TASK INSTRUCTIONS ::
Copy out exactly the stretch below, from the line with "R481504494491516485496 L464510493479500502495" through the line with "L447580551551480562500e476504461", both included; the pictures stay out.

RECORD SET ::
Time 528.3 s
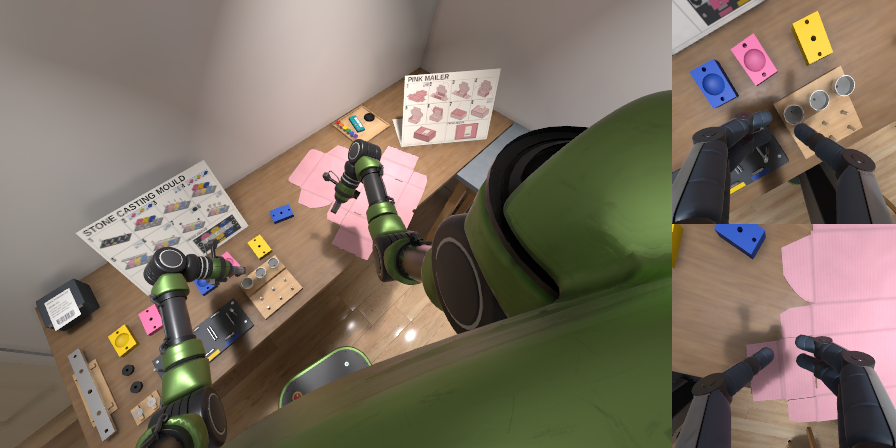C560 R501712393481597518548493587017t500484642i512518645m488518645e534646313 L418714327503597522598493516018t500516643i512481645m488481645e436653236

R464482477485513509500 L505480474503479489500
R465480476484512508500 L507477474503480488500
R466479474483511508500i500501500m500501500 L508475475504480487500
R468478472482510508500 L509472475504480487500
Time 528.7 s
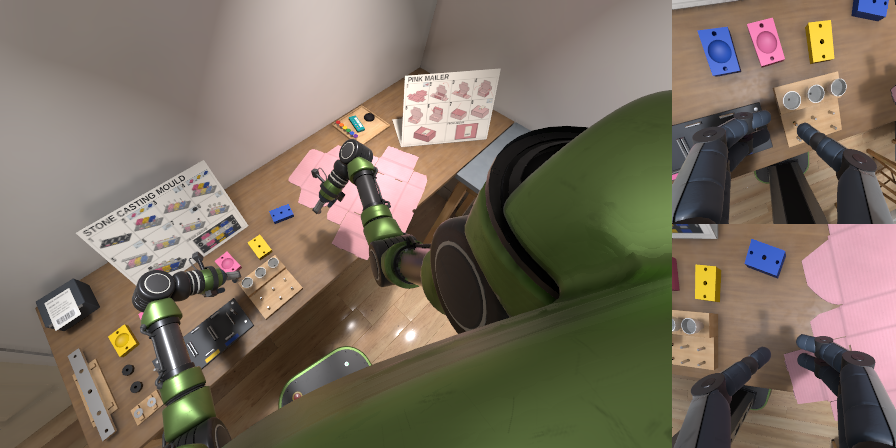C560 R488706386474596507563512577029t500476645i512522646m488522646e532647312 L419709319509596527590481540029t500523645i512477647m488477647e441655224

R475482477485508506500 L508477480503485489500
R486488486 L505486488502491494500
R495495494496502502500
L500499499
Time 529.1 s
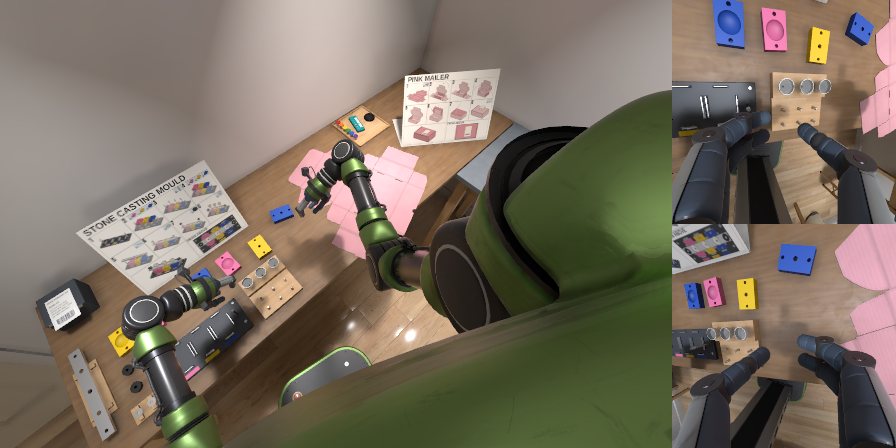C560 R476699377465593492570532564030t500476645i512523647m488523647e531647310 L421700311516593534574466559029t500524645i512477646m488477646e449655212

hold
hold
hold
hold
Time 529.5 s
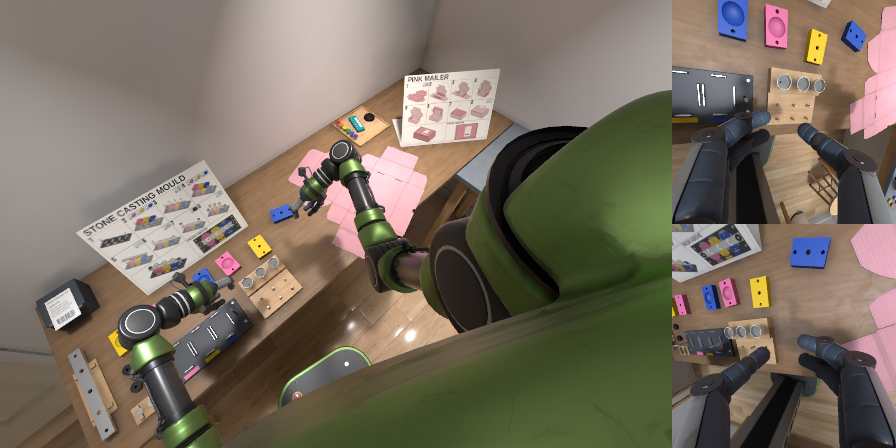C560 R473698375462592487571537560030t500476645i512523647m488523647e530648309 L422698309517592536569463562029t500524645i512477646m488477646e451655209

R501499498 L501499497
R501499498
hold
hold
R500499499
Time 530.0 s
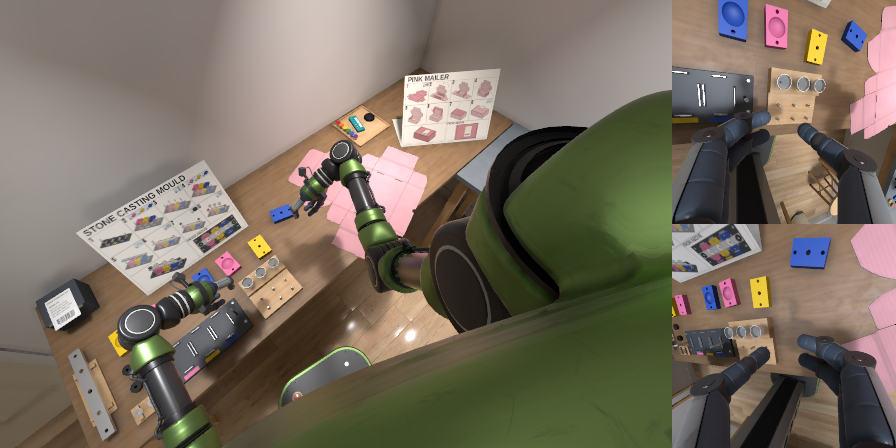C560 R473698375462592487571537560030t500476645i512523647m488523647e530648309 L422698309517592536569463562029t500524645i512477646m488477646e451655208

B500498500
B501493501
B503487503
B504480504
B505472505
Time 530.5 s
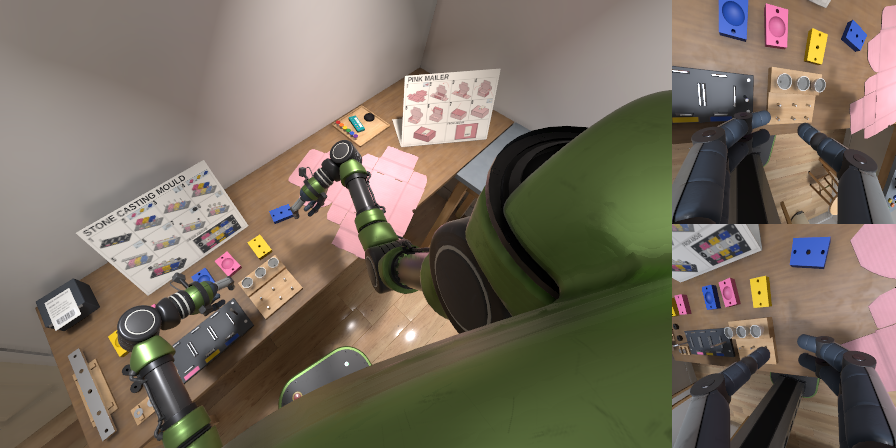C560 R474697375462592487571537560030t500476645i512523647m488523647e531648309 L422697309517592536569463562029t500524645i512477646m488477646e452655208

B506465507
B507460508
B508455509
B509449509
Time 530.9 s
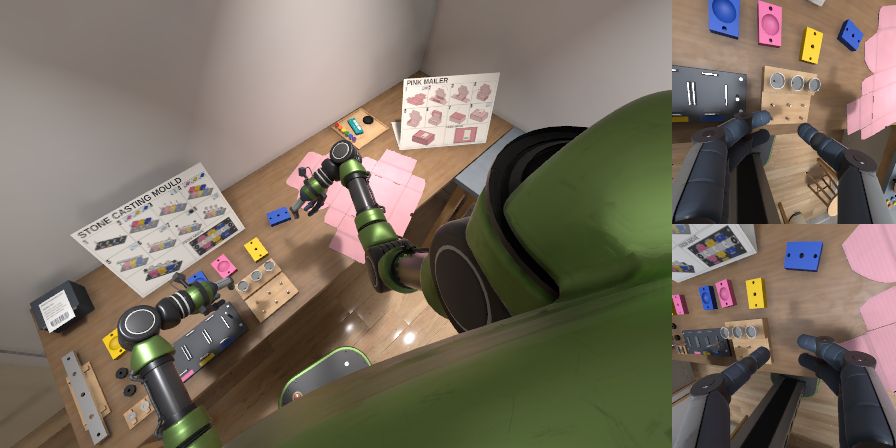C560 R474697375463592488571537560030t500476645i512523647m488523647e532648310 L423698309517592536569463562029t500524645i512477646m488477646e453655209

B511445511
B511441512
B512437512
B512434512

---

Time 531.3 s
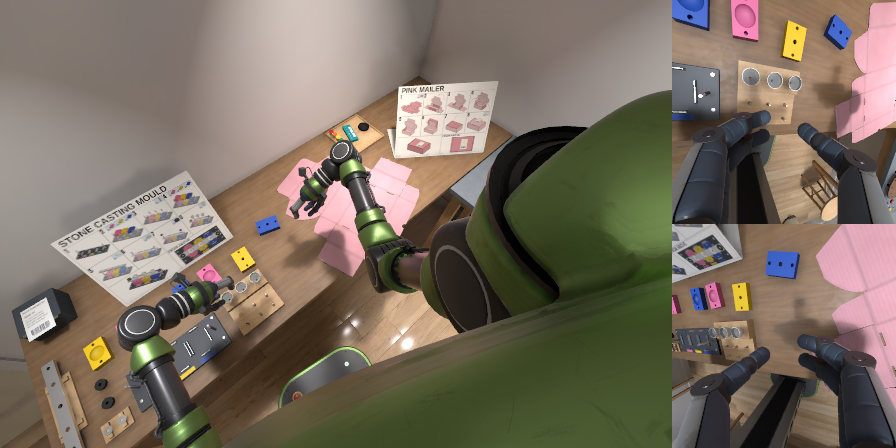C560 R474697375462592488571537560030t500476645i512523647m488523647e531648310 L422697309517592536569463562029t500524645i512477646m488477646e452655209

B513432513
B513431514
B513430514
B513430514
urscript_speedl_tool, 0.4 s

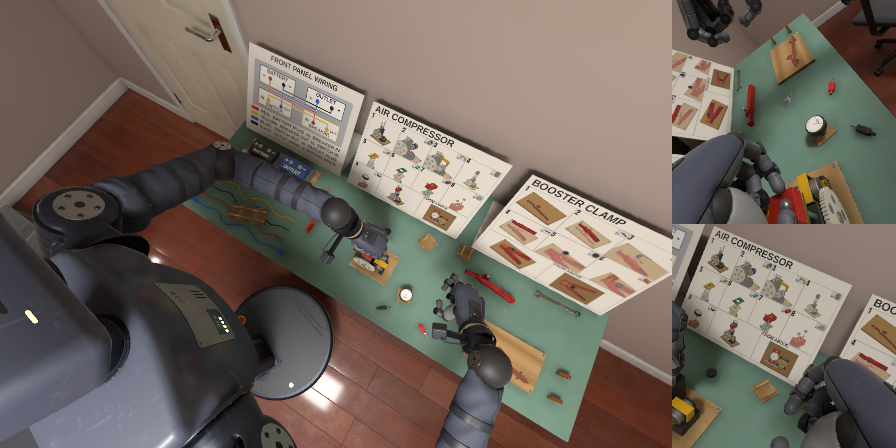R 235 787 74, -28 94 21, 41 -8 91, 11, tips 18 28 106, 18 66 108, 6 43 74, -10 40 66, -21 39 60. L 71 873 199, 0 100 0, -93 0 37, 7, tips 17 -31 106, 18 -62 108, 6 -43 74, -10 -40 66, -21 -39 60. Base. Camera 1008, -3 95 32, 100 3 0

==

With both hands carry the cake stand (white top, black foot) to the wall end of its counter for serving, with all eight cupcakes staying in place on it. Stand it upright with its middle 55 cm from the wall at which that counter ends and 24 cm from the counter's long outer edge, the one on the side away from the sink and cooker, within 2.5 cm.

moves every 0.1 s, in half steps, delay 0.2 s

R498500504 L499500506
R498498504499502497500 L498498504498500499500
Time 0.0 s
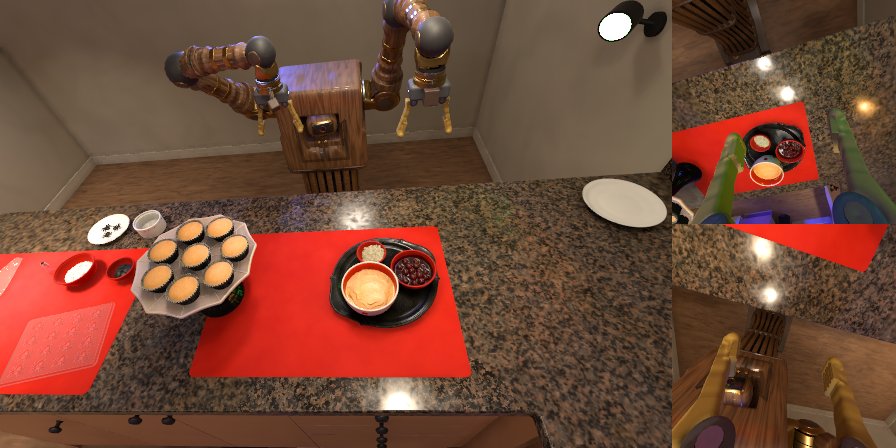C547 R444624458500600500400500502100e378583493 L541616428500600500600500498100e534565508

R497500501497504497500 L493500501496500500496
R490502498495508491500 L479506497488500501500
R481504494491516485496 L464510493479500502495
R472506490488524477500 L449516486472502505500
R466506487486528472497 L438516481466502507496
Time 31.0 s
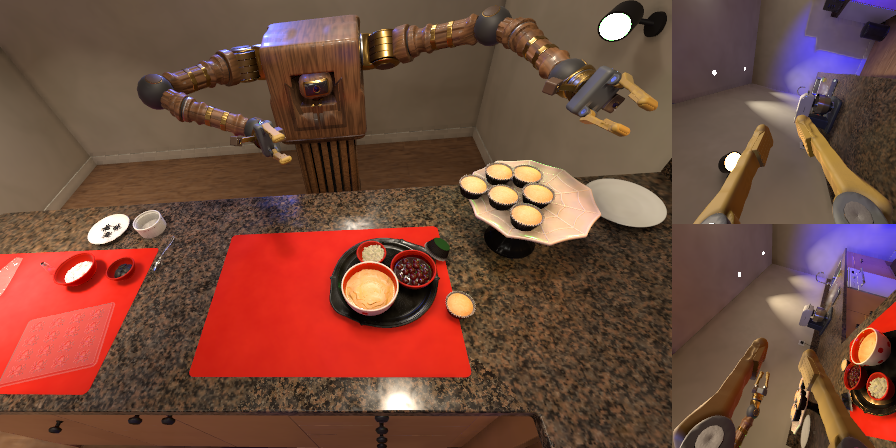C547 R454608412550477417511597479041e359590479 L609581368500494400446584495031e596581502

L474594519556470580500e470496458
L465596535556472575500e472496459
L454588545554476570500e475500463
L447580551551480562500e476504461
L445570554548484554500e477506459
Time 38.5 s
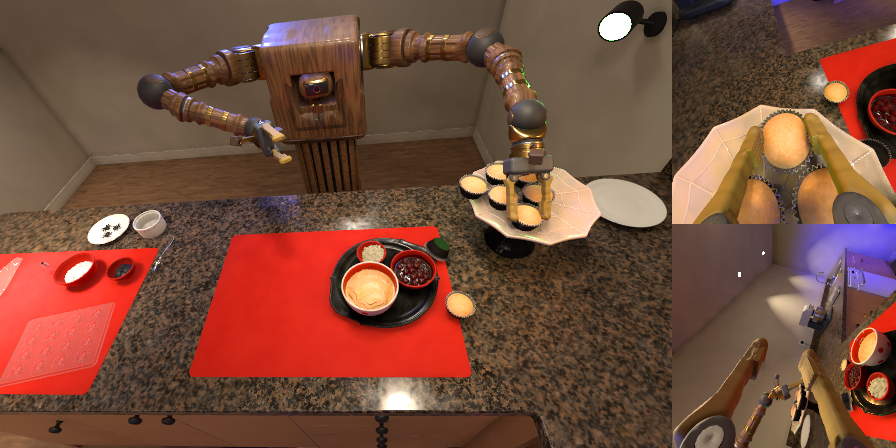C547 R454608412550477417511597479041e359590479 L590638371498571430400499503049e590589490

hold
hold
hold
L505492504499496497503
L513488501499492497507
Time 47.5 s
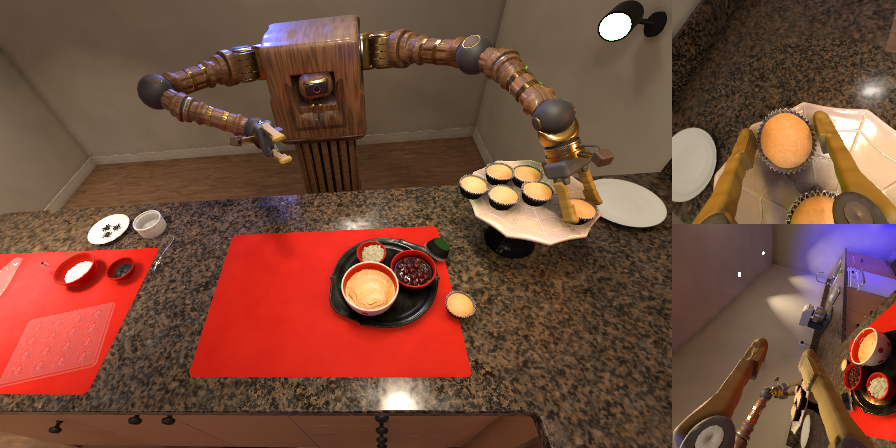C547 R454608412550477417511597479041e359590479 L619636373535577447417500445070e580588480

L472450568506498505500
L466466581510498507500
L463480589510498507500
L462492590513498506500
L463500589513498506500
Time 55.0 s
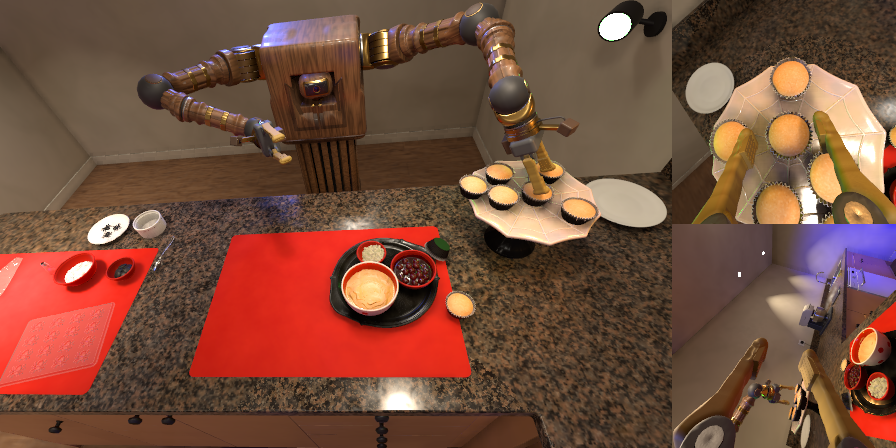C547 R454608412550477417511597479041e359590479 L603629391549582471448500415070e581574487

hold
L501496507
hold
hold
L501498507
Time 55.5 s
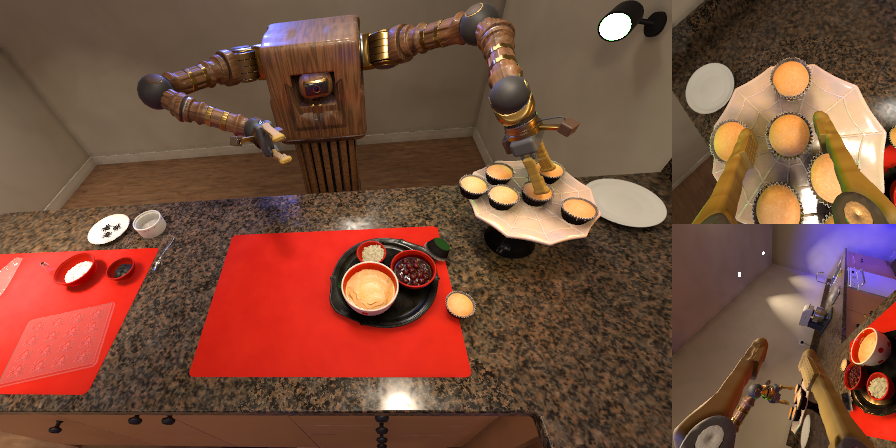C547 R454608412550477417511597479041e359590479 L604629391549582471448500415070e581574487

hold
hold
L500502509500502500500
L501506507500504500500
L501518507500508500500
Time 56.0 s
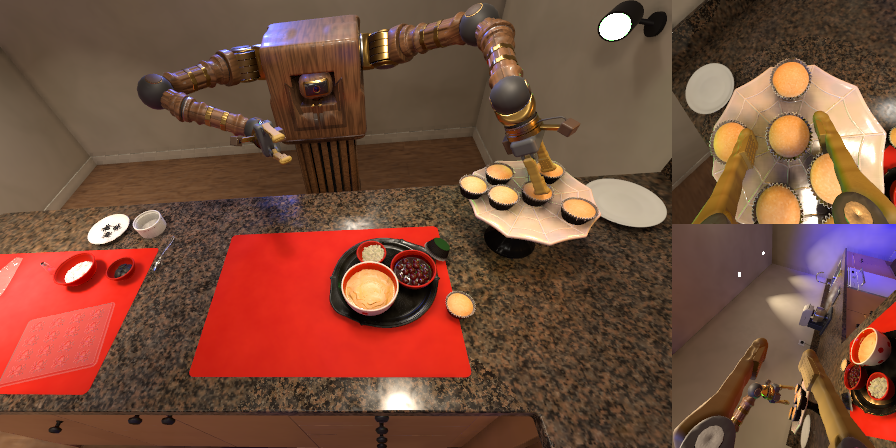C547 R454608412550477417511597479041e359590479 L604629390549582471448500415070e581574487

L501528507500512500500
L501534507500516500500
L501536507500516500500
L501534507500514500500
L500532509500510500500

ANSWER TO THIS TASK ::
R481504494491516485496 L464510493479500502495
R472506490488524477500 L449516486472502505500
R466506487486528472497 L438516481466502507496
Time 31.0 s
C547 R454608412550477417511597479041e359590479 L609581368500494400446584495031e596581502

L474594519556470580500e470496458
L465596535556472575500e472496459
L454588545554476570500e475500463
L447580551551480562500e476504461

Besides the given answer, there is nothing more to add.